Enabling CDC requires pretty much the same settings as replication, so if you already have replication enabled, then there should be no further performance penalty. However the CDC source is an extra replication client, so if you already have replication you might consider connecting the CDC source to your replica, instead of the main database.
Another reason why using a replica for CDC might be useful, is that for large databases the snapshot taken by the CDC source when it first starts can take a significant amount of time and will put heavy load on the database during that period. This might affect the performance of other transactions.

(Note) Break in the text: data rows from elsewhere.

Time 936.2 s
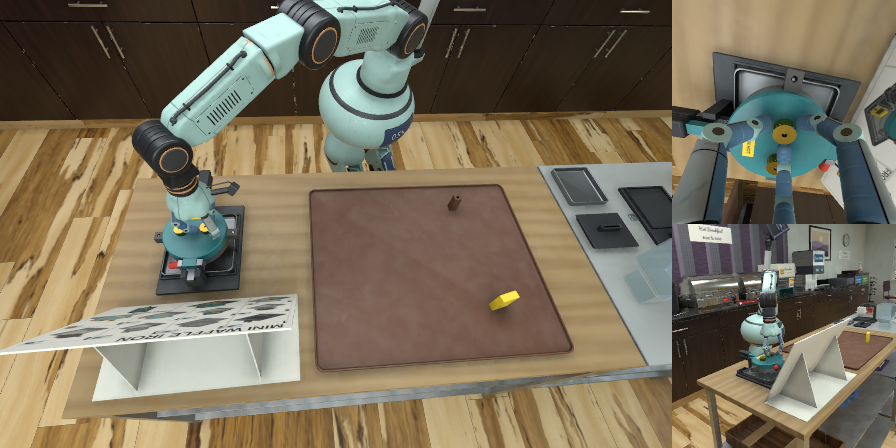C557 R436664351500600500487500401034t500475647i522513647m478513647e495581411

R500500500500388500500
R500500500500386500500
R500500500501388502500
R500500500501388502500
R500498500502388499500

Using Global Transaction IDs
When using a replica for the CDC source and in general when the MySQL server cluster has multiple member it's a good idea to give yourself the option of connecting the CDC source to any one of the members. The source does track the transaction ids in the binlog and can connect to the binlog of another MySQL server on restart, but in order for the ids to match between servers Global Transaction Identifiers (GTIDs) must be enabled in them.
This can be achieved by setting both of the gtid_mode (5.0, 8.0) and enforce_gtid_consistency (5.0, 8.0) options to "ON".
On how to work with the MySQL config file consult the Reference Manual (5.7, 8.0).
PostgreSQL
Primary-only replication
As we've mentioned in the PostgreSQL database setup section the connector uses logical decoding replication slots. All PostgreSQL versions (up to 12) only support logical replication slots on primary servers.
This means that it's not possible to limit the performance impact of running change data capture on replicas. This weakness is somewhat offset by the fact that the logical replication process seems quite limited as far as the amount of resources it can acquire. When measuring its output it behaves quite like a single threaded process, which can't saturate neither CPU nor the network.
In our tests we didn't manage to make it output much more than 20,000 records/second, so on a powerful server running the database it shouldn't affect normal operations too severely.
Failure tolerance
PostgreSQL failure tolerance associated with replication slots is somewhat lacking in certain aspects. The CDC connector can quite nicely deal with its own restart or connection loss to the primary database, but only as long as replication slots remain intact. Replication slots are not themselves synced to physical replicas, so you can’t continue to use a slot after a master failure results in promotion of a standby.
There are discussions in the PostgreSQL community around a feature called failover slots which would help mitigate this problem, but as of version 12 they have not been implemented yet.